President Tsai Ing-wen spoke on Tuesday during the Taiwan National Day celebration. Tsai affirmed the Taiwanese government’s commitment to “remember democracy and freedom were rights obtained through all of Taiwan people’s countless efforts. Therefore, we need to use all our power to defend Taiwan’s democratic and freedom values and lifestyle,” she said.
While the central government of Taiwan does not seek political independence and the likely war with China that would result, given their history of mutual hostility, the government recognizes the right of the people to determine their own political future. Even though there are no immediate plans for an independence referendum, independence factions are not squelched. In contrast with the recent Catalan independence referendum that was forcibly interfered with and opposed by the government of Spain, the government of Taiwan is open to independence discussion. The Taiwanese premier, William Lai, told his parliament last month he was a “political worker who advocates Taiwan independence.”

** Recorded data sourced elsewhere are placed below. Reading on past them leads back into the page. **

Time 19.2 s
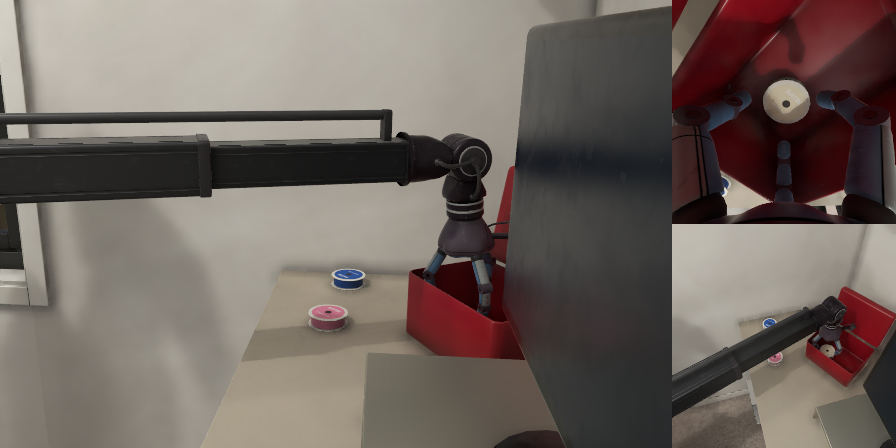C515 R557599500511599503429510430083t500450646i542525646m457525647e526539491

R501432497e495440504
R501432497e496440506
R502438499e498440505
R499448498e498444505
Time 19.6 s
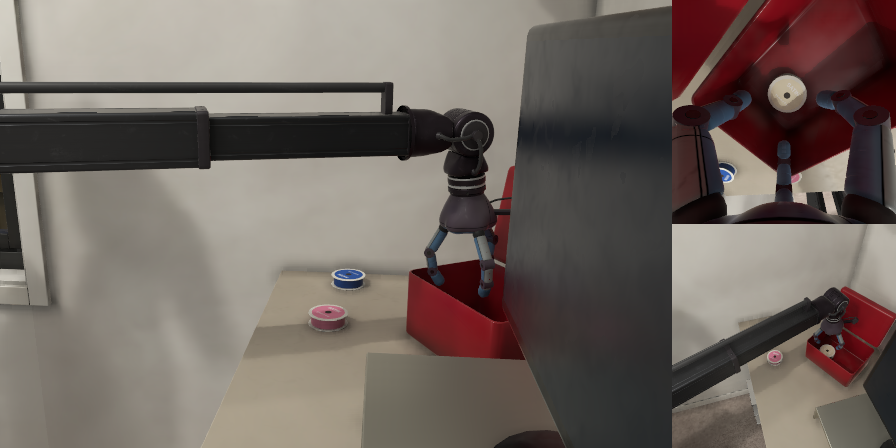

While the Texas Nationalist Movement has not chosen a strategy of intentional ambiguity, we applaud the efforts of the Taiwanese government to encourage dialogue about the issue of Taiwanese sovereignty. The position of the independence factions in Taiwan is that they were never a part of communist China in the first place, and represent the true democratic China. While Texas can’t claim that it was “never a part” of the USA, we can continue to assert that the USA is not an indissoluble country, but rather a union of independent states. As our movement continues to grow, only time will tell how Washington will respond. Will they choose the route of communist China or Spain, denying by politics and force that we have the basic right to self-determination? Will Texans’ strong support of the Second Amendment be enough to prevent such interference? Or, will the cooler heads of the union prevail, recognizing Texas as a sovereign state, if not a fully independent one, until the day when Texas shall again stand strong among the nations? Our push for a free and independent Texas begins with you, begins with me, and begins with our elected legislators. It has in fact already begun.